Modelling of Pd and Pt supported on the {111} and {011} surfaces of cubic-ZrO2

The interaction of the noble metals Pd and Pt with the {111} and {011} surfaces of cubic-ZrO2 was examined by employing pseudo-potential plane-wave calculations within two Hamiltonians: the LDA and Perdew-Wang91 (GGA). The most favourable adsorption sites, adsorption energies, density of states and electron-charge density distributions are discussed, where the latter properties provide information on the bonding character between the ad-layer and the support, which is directly related to the catalytic activity.

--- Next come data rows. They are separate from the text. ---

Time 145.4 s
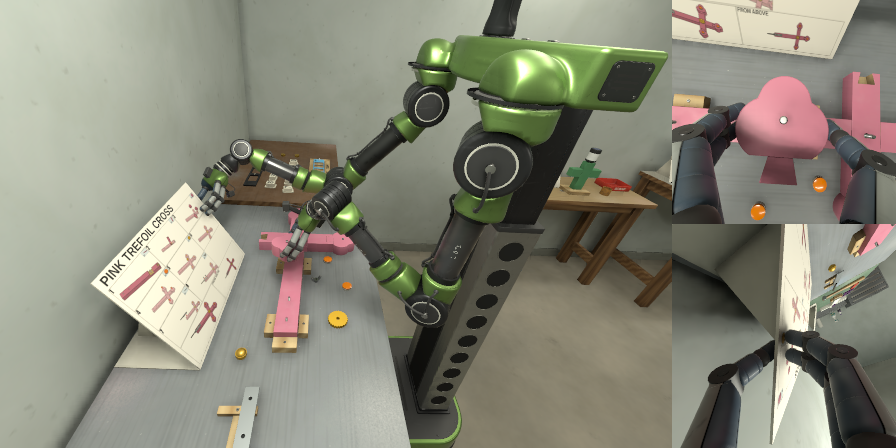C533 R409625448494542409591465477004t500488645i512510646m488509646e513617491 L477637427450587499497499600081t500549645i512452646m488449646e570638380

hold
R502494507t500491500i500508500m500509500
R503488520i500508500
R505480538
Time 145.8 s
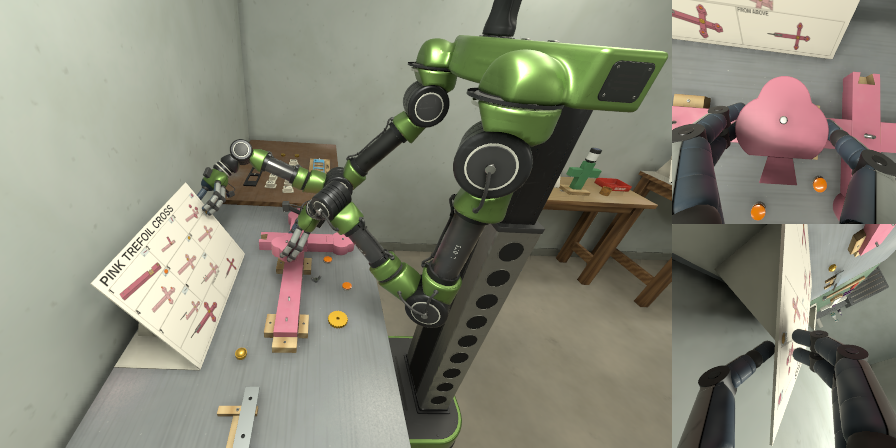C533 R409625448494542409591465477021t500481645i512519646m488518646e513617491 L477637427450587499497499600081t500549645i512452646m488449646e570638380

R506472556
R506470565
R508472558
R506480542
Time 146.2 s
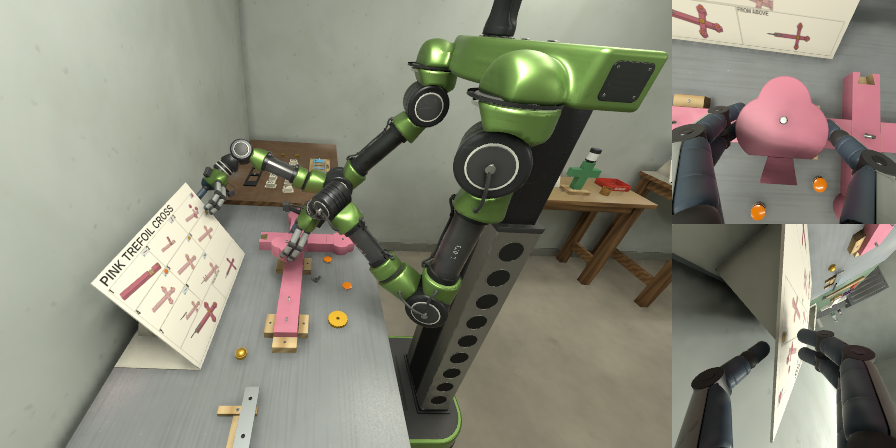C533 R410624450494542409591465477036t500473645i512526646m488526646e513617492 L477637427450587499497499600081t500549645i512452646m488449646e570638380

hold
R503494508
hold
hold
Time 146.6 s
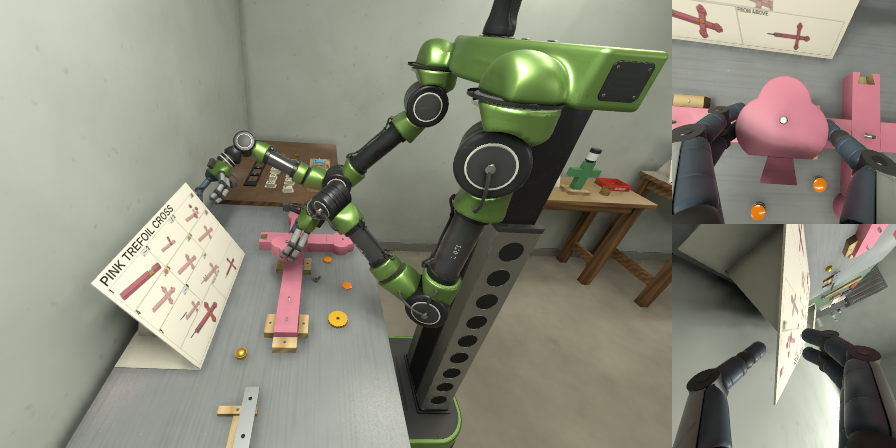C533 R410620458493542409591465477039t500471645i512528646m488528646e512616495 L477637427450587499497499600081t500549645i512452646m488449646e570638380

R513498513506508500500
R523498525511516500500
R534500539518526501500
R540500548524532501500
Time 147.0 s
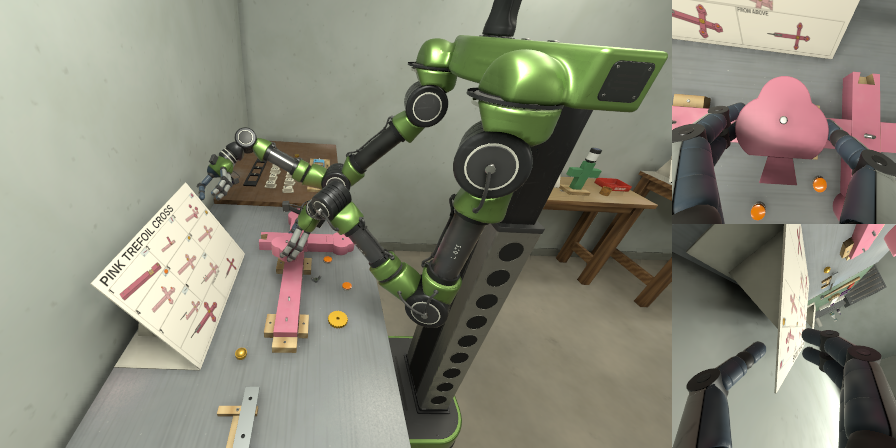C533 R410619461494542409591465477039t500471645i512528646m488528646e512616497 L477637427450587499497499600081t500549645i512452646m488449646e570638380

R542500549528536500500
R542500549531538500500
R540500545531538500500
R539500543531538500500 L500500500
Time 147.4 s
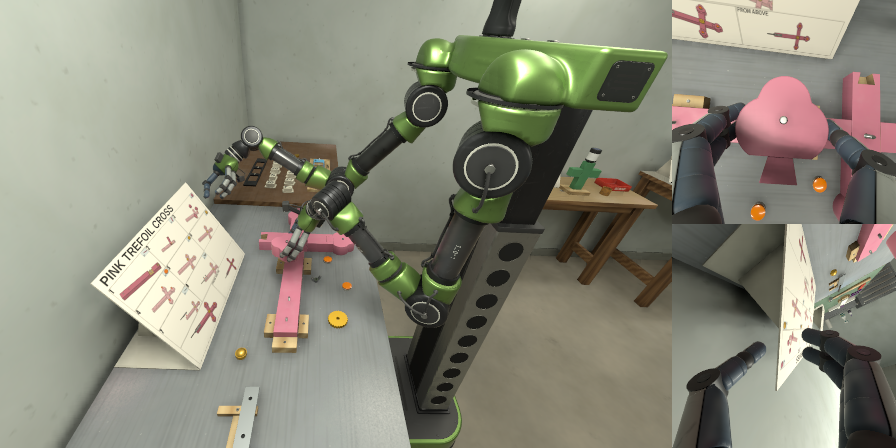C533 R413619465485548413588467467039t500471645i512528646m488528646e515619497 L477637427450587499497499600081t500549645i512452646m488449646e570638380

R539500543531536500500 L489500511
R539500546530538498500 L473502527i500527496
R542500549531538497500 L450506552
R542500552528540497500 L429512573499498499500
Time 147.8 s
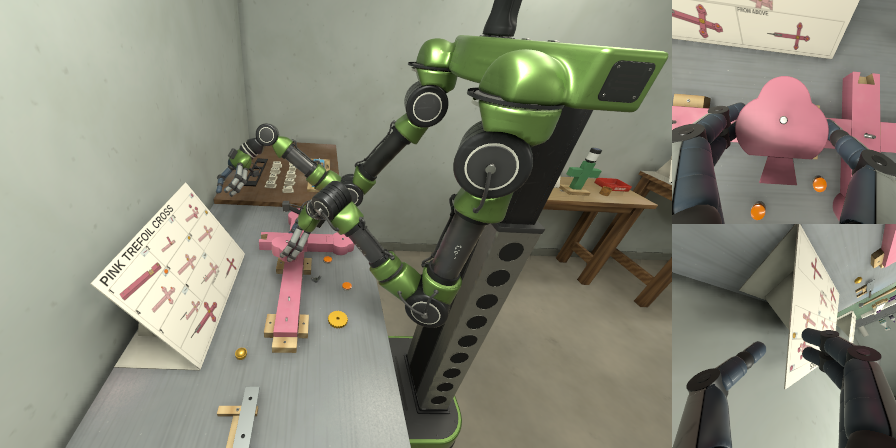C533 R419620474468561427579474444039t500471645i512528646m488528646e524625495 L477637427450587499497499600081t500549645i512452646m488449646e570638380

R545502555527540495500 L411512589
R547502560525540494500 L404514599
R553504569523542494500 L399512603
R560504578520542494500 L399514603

Owing to surface relaxation on the Pd/ZrO2{111} interface, we found a competition between the 1-fold and 3-fold oxygen sites; i.e. the differences in adsorption energies between the various adsorption sites are ca. 20 kJ mol(-1), which in addition suggests that the Pd-adlayer may have significant mobility. We anticipated the Pt-adlayer to be associated with lower surface mobility than the Pd-layer, due to the tendency to favour one particular adsorption site: DeltaE(ads) on top of O-S is similar to 100 kJ mol(-1), while on top of the 3-fold oxygen sites the energy is similar to 60 kJ mol(-1). Also, on the {011} surface, Pt is favoured by 1-fold oxygen coordination, while Pd exhibits higher oxygen coordination, and is adsorbed on the terraces of the {011} surface. Our calculations show the metal-support interactions to be mainly of an electrostatic nature, introduced by a polarisation of the metal ad-layers.